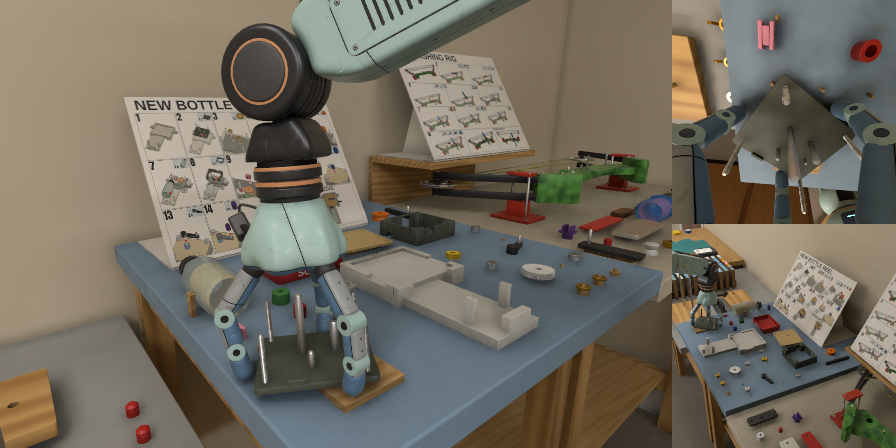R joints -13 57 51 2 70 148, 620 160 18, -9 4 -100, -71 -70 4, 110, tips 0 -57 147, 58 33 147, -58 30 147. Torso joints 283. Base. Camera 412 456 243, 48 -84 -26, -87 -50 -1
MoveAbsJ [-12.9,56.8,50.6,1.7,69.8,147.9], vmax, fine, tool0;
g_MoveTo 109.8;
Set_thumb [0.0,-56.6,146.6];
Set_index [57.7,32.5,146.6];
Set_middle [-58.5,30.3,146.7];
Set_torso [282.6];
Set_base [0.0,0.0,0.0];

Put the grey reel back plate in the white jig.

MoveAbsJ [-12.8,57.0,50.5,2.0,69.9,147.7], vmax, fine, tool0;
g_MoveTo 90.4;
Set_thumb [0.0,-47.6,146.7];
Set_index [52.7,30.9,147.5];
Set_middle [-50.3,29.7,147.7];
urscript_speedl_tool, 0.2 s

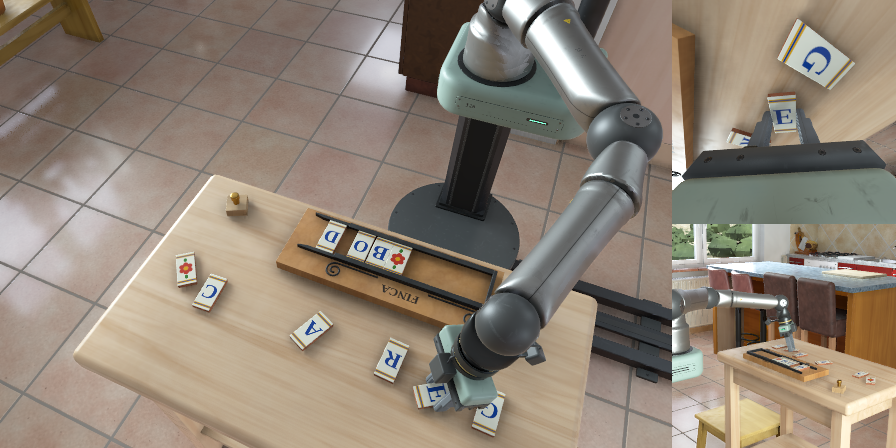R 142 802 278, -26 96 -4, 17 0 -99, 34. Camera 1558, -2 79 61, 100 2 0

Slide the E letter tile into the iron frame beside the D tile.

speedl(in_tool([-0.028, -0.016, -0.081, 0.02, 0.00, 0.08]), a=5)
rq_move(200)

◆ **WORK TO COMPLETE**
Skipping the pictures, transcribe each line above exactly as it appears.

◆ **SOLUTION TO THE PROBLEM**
R joints -13 57 51 2 70 148, 620 160 18, -9 4 -100, -71 -70 4, 110, tips 0 -57 147, 58 33 147, -58 30 147. Torso joints 283. Base. Camera 412 456 243, 48 -84 -26, -87 -50 -1
MoveAbsJ [-12.9,56.8,50.6,1.7,69.8,147.9], vmax, fine, tool0;
g_MoveTo 109.8;
Set_thumb [0.0,-56.6,146.6];
Set_index [57.7,32.5,146.6];
Set_middle [-58.5,30.3,146.7];
Set_torso [282.6];
Set_base [0.0,0.0,0.0];

Put the grey reel back plate in the white jig.

MoveAbsJ [-12.8,57.0,50.5,2.0,69.9,147.7], vmax, fine, tool0;
g_MoveTo 90.4;
Set_thumb [0.0,-47.6,146.7];
Set_index [52.7,30.9,147.5];
Set_middle [-50.3,29.7,147.7];
urscript_speedl_tool, 0.2 s

R 142 802 278, -26 96 -4, 17 0 -99, 34. Camera 1558, -2 79 61, 100 2 0

Slide the E letter tile into the iron frame beside the D tile.

speedl(in_tool([-0.028, -0.016, -0.081, 0.02, 0.00, 0.08]), a=5)
rq_move(200)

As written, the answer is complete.